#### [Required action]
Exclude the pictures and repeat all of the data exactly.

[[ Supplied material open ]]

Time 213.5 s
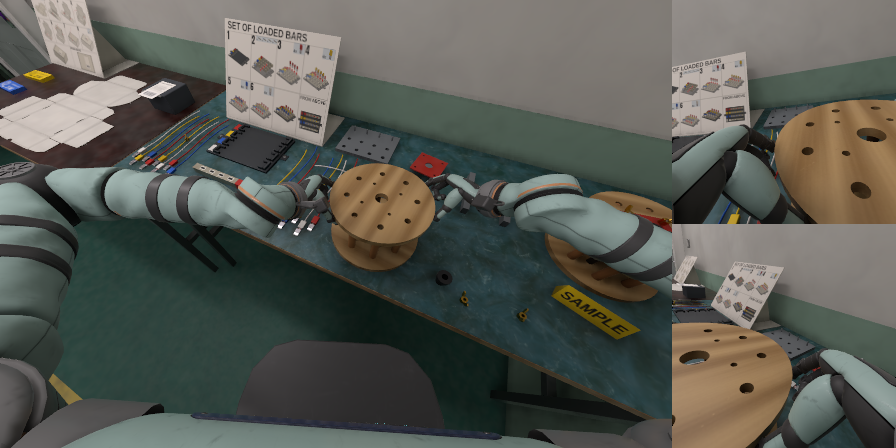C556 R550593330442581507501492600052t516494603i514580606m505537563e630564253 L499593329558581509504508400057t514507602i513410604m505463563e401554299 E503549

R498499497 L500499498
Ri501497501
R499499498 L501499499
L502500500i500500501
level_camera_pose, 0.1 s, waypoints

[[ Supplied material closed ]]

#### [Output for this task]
Time 213.5 s
C556 R550593330442581507501492600052t516494603i514580606m505537563e630564253 L499593329558581509504508400057t514507602i513410604m505463563e401554299 E503549

R498499497 L500499498
Ri501497501
R499499498 L501499499
L502500500i500500501
level_camera_pose, 0.1 s, waypoints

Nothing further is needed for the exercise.